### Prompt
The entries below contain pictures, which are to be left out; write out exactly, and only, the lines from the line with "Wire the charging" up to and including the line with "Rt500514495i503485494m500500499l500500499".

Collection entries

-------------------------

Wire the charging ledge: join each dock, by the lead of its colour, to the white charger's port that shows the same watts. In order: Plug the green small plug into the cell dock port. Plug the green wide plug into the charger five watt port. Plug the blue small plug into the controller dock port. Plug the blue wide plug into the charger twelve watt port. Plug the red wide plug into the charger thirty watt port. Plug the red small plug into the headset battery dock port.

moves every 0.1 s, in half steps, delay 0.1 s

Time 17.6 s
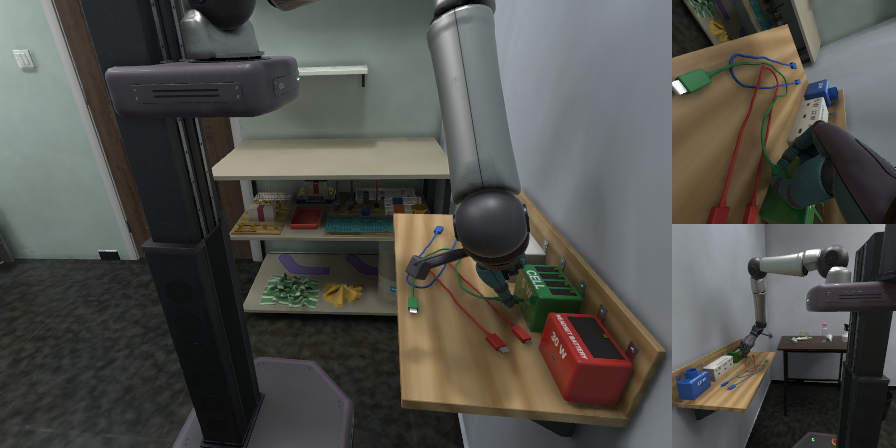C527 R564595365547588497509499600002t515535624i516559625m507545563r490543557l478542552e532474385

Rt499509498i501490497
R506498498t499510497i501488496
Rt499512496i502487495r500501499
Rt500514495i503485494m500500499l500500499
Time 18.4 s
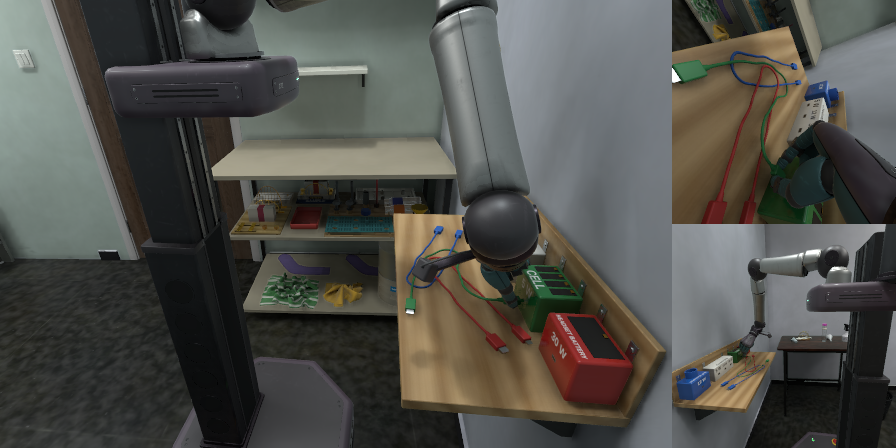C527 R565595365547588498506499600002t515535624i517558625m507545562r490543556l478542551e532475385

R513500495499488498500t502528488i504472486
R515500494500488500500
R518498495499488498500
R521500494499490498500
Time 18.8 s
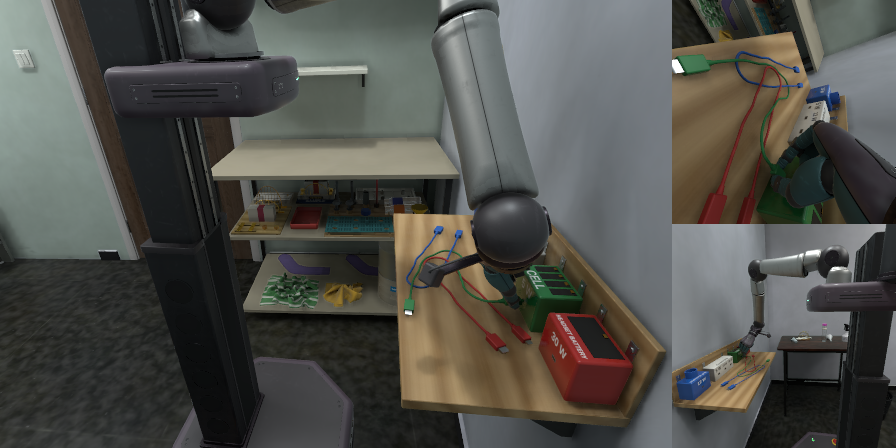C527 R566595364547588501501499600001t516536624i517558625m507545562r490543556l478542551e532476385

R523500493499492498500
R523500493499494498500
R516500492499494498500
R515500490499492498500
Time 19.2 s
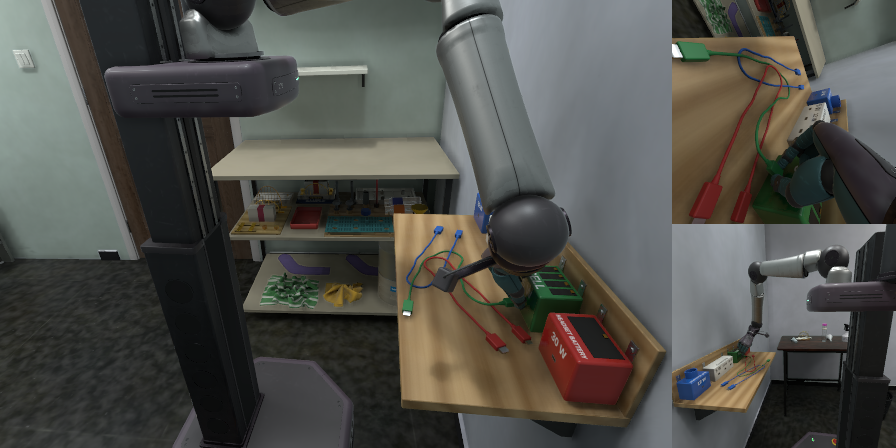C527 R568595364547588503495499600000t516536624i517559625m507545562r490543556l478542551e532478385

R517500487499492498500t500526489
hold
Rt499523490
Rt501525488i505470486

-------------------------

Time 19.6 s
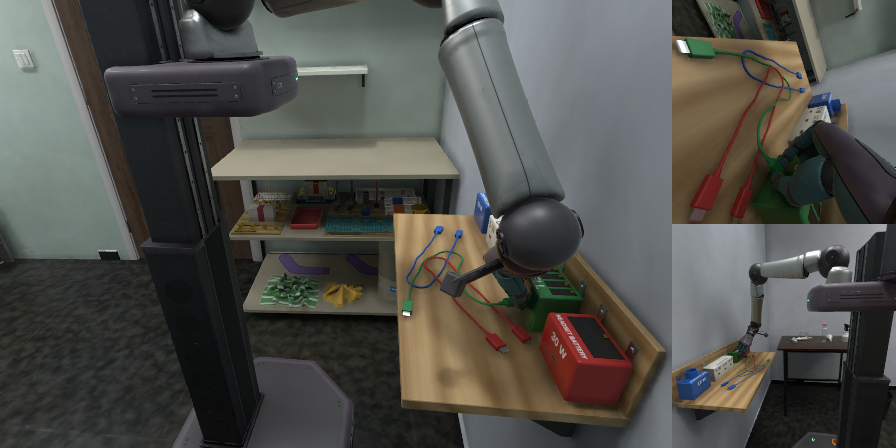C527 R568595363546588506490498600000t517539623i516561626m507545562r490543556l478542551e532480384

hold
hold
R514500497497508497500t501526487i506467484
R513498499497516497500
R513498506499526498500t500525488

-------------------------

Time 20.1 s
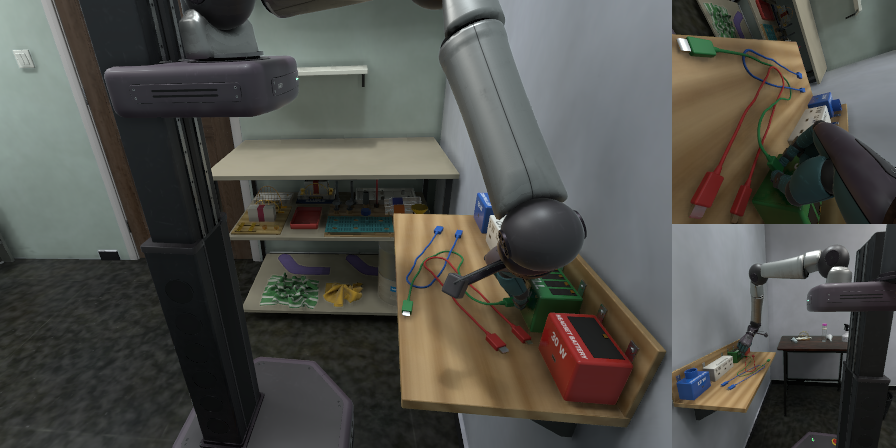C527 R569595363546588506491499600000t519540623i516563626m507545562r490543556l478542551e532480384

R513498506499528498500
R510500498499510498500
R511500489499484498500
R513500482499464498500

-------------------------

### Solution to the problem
Wire the charging ledge: join each dock, by the lead of its colour, to the white charger's port that shows the same watts. In order: Plug the green small plug into the cell dock port. Plug the green wide plug into the charger five watt port. Plug the blue small plug into the controller dock port. Plug the blue wide plug into the charger twelve watt port. Plug the red wide plug into the charger thirty watt port. Plug the red small plug into the headset battery dock port.

moves every 0.1 s, in half steps, delay 0.1 s

Time 17.6 s
C527 R564595365547588497509499600002t515535624i516559625m507545563r490543557l478542552e532474385

Rt499509498i501490497
R506498498t499510497i501488496
Rt499512496i502487495r500501499
Rt500514495i503485494m500500499l500500499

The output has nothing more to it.